Bug #89740 "Timeout reached trying to connect to MySQL Server" occurs too frequently
Submitted: 21 Feb 2018 3:59 Modified: 26 Feb 2018 22:59
Reporter: tsubasa tanaka (OCA) Email Updates:
Status: Closed Impact on me:
None 
Category:MySQL Router Severity:S2 (Serious)
Version:2.1.5 OS:CentOS (7.2)
Assigned to: CPU Architecture:x86

[21 Feb 2018 3:59] tsubasa tanaka
Description:
# MySQL Router <= 2.1.4 treats `connect_timeout` as second

## Routing module uses `select` with `timeout_val` argument for timeout(struct timeval).

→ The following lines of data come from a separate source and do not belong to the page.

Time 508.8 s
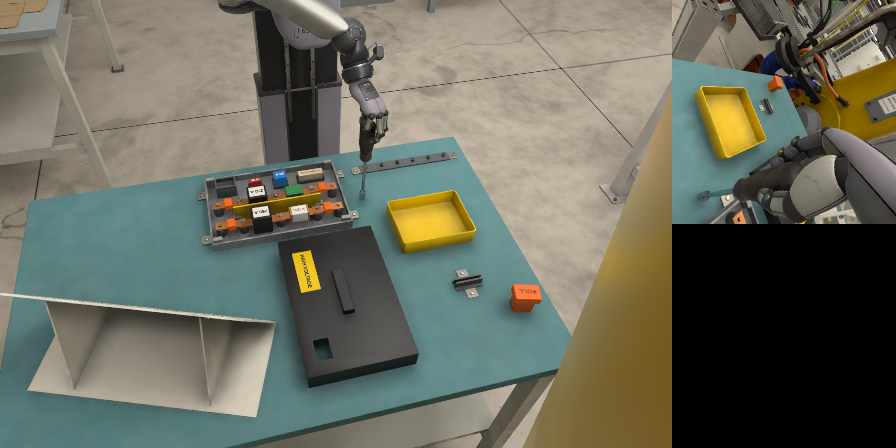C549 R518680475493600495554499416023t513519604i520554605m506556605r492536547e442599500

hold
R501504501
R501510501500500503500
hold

- https://github.com/mysql/mysql-router/blob/release-2.1.4/src/routing/src/routing.cc#L174

## `timeout_val` is set tv_sec = connect_timeout

- https://github.com/mysql/mysql-router/blob/release-2.1.4/src/routing/src/routing.cc#L153-L...

# MySQL Router = 2.1.5 treats `connect_timeout` as **millisecond**

## 2.1.5 uses `connect_non_blocking_wait` new function

- https://github.com/mysql/mysql-router/blob/release-2.1.5/src/routing/src/routing.cc#L203

## `connect_non_blocking_wait` uses `poll` function and its timeout argument is `timeout_ms` (int)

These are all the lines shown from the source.